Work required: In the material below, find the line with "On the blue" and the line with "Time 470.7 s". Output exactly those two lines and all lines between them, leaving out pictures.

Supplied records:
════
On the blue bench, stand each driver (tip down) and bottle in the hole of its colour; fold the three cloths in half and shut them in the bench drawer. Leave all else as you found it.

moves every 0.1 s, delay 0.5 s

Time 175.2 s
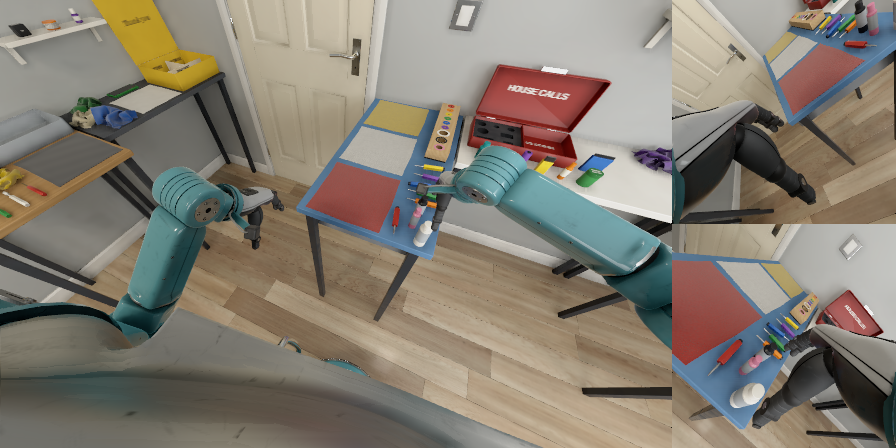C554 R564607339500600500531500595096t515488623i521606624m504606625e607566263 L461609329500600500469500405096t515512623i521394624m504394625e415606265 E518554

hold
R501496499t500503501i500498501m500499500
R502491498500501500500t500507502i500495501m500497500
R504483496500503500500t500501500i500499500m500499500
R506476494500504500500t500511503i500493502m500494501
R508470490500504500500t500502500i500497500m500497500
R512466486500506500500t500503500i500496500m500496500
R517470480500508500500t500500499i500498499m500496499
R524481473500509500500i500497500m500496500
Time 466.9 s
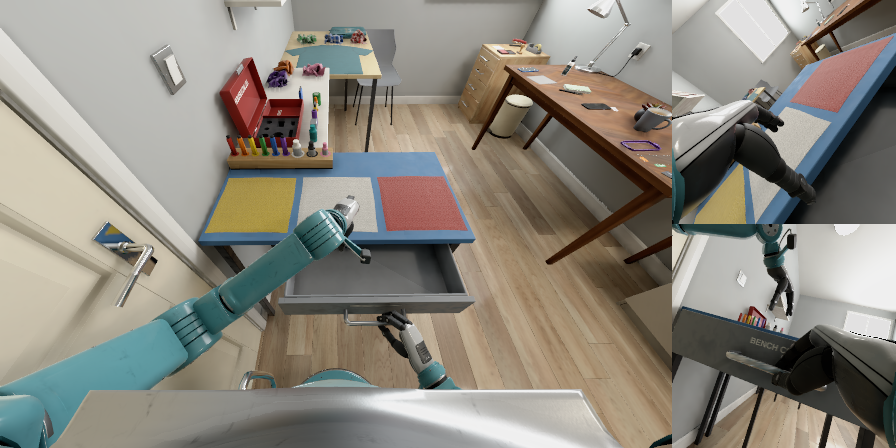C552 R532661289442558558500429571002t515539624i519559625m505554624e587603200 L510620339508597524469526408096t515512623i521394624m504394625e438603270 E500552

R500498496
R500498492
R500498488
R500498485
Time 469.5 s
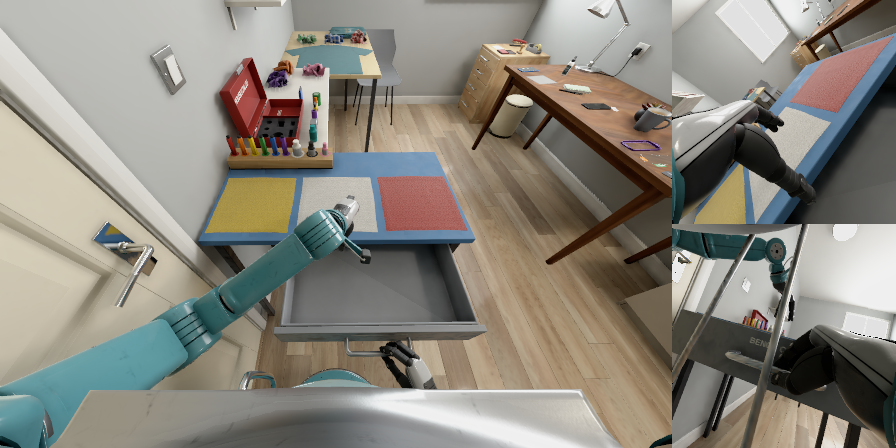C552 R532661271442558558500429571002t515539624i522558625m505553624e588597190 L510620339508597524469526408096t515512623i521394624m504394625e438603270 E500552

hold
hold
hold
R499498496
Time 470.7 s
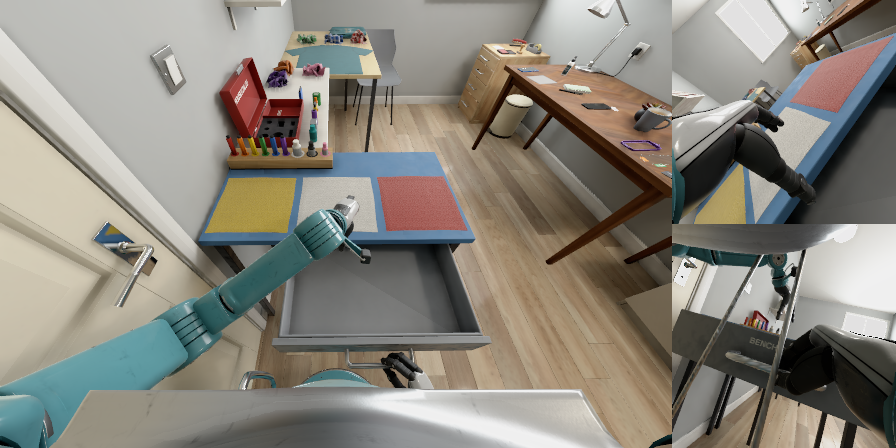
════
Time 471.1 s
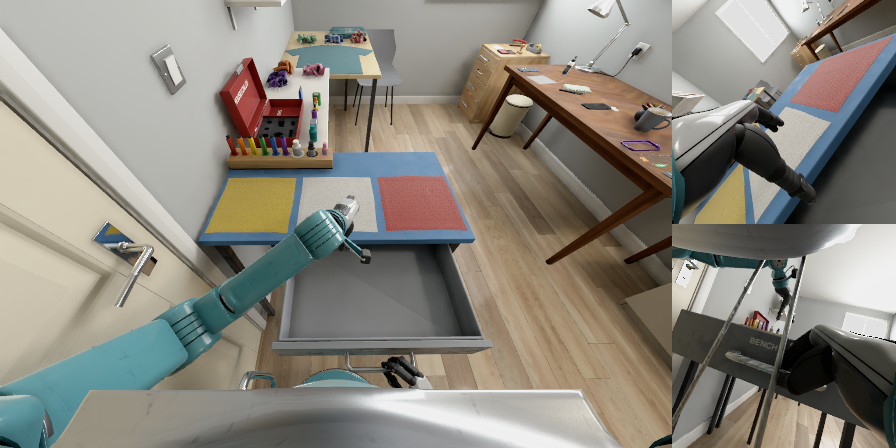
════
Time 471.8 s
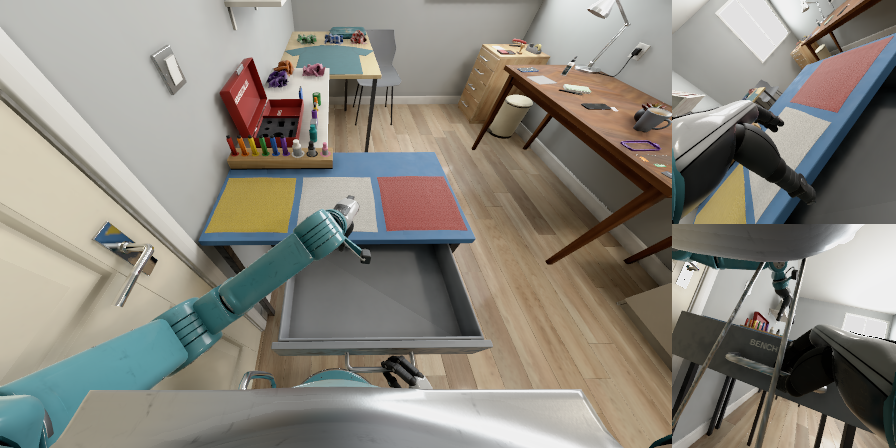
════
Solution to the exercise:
On the blue bench, stand each driver (tip down) and bottle in the hole of its colour; fold the three cloths in half and shut them in the bench drawer. Leave all else as you found it.

moves every 0.1 s, delay 0.5 s

Time 175.2 s
C554 R564607339500600500531500595096t515488623i521606624m504606625e607566263 L461609329500600500469500405096t515512623i521394624m504394625e415606265 E518554

hold
R501496499t500503501i500498501m500499500
R502491498500501500500t500507502i500495501m500497500
R504483496500503500500t500501500i500499500m500499500
R506476494500504500500t500511503i500493502m500494501
R508470490500504500500t500502500i500497500m500497500
R512466486500506500500t500503500i500496500m500496500
R517470480500508500500t500500499i500498499m500496499
R524481473500509500500i500497500m500496500
Time 466.9 s
C552 R532661289442558558500429571002t515539624i519559625m505554624e587603200 L510620339508597524469526408096t515512623i521394624m504394625e438603270 E500552

R500498496
R500498492
R500498488
R500498485
Time 469.5 s
C552 R532661271442558558500429571002t515539624i522558625m505553624e588597190 L510620339508597524469526408096t515512623i521394624m504394625e438603270 E500552

hold
hold
hold
R499498496
Time 470.7 s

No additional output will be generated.